The drishti PR — adoption as deletion. hostRegistry.ts + admin-surface.ts replaced by map consumption; behavior parity (tab strip, fleet cards, add/remove/reconnect, ?host= deep links); acceptance = the deletion diff + parity screenshots. This is the pairing PR the surface gate requires, made substantive.
Risks, named with mitigations: dedup input-hashing — stable-stringify only zod-validated static inputs, throw on functions; end-vs-error ordering on removal — the map completes streams before the registry destroys the session (pinned above); chip fan-out cost — bounded by pool size and the urgency-count wire rule (W5), measured in the PR.

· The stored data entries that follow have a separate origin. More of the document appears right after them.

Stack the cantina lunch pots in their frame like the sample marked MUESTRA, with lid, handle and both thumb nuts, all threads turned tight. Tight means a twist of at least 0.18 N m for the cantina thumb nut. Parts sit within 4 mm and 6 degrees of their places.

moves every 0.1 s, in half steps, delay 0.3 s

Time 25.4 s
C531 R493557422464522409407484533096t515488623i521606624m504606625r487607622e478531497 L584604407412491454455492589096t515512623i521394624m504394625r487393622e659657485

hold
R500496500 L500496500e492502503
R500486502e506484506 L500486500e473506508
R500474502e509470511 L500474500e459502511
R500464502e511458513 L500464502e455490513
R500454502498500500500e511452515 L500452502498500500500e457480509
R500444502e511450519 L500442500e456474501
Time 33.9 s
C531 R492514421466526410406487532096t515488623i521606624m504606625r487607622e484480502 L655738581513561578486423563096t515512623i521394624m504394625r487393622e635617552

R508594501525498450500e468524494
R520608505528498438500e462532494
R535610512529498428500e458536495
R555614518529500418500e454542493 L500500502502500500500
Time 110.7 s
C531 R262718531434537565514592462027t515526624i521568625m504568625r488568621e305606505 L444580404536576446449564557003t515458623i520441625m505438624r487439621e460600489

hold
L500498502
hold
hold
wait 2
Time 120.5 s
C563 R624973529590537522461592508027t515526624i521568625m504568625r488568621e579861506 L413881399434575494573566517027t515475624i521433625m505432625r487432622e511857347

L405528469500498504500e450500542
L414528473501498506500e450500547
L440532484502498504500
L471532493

Both PRs run the full gauntlet — the C1–C7 checks first (C2 reads every new export from the consumer’s chair; this design exists because that chair was empty last time), then lens/codex/simplify/police, then /perfection-review against the invariant table above: for each row, either cite the structural mechanism or construct the defect — no “acceptable for scope”.